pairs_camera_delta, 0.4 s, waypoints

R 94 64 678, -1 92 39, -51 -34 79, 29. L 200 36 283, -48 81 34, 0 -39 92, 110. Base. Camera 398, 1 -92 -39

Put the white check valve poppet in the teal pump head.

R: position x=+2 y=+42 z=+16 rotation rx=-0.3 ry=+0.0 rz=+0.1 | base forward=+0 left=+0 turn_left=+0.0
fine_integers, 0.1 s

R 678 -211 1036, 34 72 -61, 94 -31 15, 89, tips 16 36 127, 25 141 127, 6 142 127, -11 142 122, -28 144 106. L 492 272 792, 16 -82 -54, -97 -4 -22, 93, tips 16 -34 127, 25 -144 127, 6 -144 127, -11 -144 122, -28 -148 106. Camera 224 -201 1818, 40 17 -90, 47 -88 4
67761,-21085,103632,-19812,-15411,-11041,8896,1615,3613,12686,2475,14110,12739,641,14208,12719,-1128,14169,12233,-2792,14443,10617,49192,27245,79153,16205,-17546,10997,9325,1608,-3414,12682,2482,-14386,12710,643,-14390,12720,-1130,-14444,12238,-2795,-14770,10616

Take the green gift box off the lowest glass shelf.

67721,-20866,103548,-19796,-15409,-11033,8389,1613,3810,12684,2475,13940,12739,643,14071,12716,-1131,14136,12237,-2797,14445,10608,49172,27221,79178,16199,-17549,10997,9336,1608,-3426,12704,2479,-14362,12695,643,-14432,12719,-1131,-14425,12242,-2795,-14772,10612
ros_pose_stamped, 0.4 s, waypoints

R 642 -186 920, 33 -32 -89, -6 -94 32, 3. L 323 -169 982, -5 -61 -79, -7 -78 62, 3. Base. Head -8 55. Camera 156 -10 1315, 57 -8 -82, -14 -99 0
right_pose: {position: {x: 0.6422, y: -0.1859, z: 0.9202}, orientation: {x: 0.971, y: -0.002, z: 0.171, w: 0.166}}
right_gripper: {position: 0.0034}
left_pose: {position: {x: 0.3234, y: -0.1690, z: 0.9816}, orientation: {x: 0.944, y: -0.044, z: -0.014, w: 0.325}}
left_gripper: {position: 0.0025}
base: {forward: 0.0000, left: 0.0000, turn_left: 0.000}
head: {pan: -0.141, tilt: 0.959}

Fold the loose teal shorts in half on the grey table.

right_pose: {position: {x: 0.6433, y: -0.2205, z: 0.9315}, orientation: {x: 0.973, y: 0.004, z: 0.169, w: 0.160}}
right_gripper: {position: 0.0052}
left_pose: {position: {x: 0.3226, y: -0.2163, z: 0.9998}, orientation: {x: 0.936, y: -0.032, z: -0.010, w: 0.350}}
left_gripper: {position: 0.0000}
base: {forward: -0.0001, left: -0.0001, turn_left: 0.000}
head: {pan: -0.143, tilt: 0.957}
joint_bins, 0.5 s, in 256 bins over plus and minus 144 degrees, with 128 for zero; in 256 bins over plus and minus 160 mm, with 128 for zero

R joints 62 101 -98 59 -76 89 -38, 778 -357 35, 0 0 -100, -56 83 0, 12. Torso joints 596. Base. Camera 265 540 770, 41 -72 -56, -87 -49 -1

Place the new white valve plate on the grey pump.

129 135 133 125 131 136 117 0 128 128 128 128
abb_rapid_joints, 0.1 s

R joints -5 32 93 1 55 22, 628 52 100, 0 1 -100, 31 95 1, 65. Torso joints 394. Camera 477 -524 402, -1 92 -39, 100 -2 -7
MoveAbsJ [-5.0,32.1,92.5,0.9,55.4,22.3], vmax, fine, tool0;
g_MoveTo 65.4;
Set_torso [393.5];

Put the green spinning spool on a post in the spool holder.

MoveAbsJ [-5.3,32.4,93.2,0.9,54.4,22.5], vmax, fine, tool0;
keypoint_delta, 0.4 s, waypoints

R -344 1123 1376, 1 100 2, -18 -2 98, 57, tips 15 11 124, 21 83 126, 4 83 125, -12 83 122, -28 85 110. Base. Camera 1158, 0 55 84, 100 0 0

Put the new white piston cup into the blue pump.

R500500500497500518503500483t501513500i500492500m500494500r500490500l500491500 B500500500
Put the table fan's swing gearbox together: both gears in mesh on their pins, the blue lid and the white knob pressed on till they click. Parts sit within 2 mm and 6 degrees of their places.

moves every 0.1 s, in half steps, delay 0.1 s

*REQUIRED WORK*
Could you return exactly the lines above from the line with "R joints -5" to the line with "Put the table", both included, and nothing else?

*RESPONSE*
R joints -5 32 93 1 55 22, 628 52 100, 0 1 -100, 31 95 1, 65. Torso joints 394. Camera 477 -524 402, -1 92 -39, 100 -2 -7
MoveAbsJ [-5.0,32.1,92.5,0.9,55.4,22.3], vmax, fine, tool0;
g_MoveTo 65.4;
Set_torso [393.5];

Put the green spinning spool on a post in the spool holder.

MoveAbsJ [-5.3,32.4,93.2,0.9,54.4,22.5], vmax, fine, tool0;
keypoint_delta, 0.4 s, waypoints

R -344 1123 1376, 1 100 2, -18 -2 98, 57, tips 15 11 124, 21 83 126, 4 83 125, -12 83 122, -28 85 110. Base. Camera 1158, 0 55 84, 100 0 0

Put the new white piston cup into the blue pump.

R500500500497500518503500483t501513500i500492500m500494500r500490500l500491500 B500500500
Put the table fan's swing gearbox together: both gears in mesh on their pins, the blue lid and the white knob pressed on till they click. Parts sit within 2 mm and 6 degrees of their places.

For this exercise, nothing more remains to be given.